Waiting at the train station to go home from her first day of her first proper job out of university, she spots a man.
He is an enigma to her. She’s drawn to him, with his square jaw; buzz of hair; and his tall, solid frame, seen under the contours of his business suit. And he’s been looking at her, too. Fate pulls them together that night on a whirlwind date, exceeding anything Sarah’s experienced before. He’s even more into her than she’s into him. Finally, she wants to trust a guy for the first time since she was sixteen.
But then they discover something.
Something that meant they were never two strangers at a train station.
And it threatens to tear their future apart before it, really, ever begins.
Excerpt
~ ONE ~
When Sarah first came home her ears had a faint ring in them, and now, in the aching silence, they buzzed at her fiercely. Her first thought was Ah! Relative quiet for once. I’ll just sneak in and get my mobile phone. Now she wished her dad had been doing anything else, even playing that stupid rock ‘n’ roll music. She had a solution for that: plug in her Favourites playlist and turn the volume up.

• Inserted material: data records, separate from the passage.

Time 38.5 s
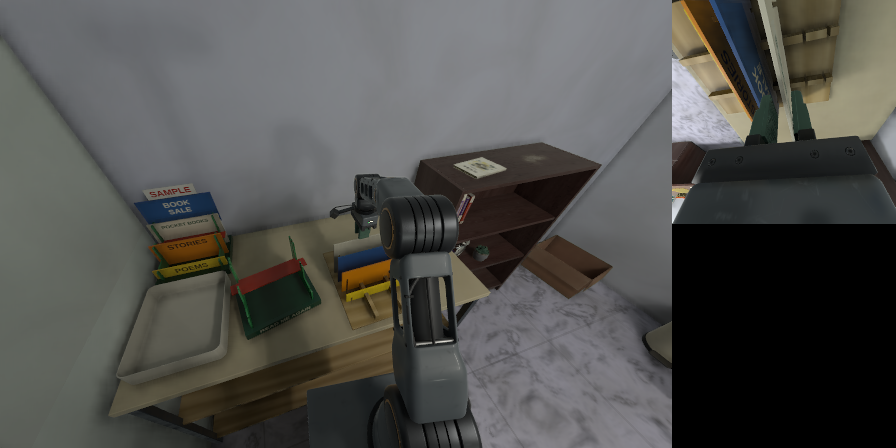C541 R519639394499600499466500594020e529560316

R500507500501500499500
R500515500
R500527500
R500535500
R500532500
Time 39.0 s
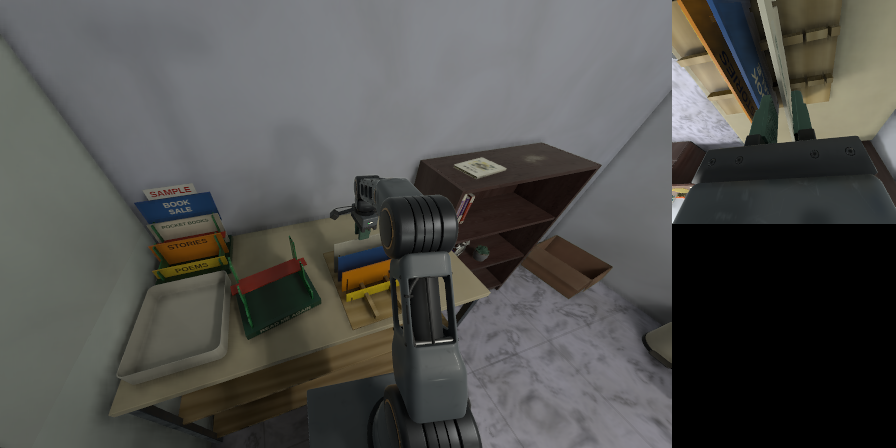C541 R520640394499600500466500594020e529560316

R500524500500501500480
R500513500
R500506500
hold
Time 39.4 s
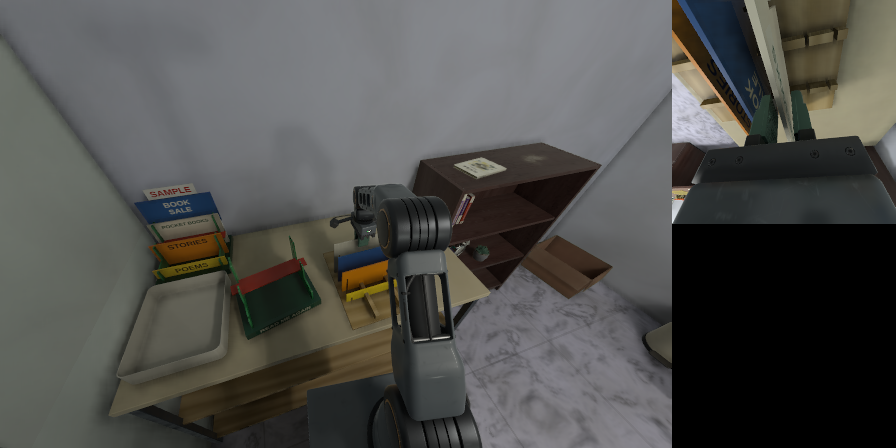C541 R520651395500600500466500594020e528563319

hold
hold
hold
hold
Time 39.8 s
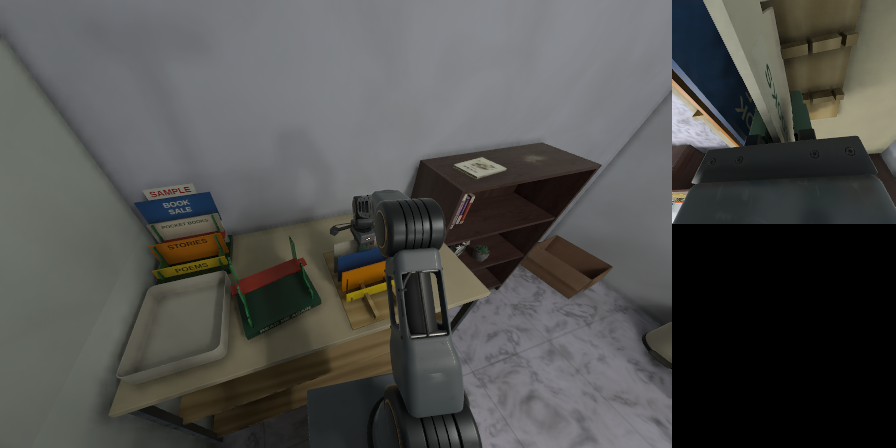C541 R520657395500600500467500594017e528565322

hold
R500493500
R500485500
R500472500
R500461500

She heard the first moan, whispering through the walls. She was drawn toward the sound in her parents’ bedroom; it was like the undeniable dread of watching someone being bullied from afar. It was being unsure how to make it stop.
But Sarah’s mum was out, and there was definitely two people making those sounds in there. For the first few moments, Sarah wondered if her mum had suddenly materialised here. Why else would her dad be moaning in sync with that female voice, and the bed legs be screeching in that way?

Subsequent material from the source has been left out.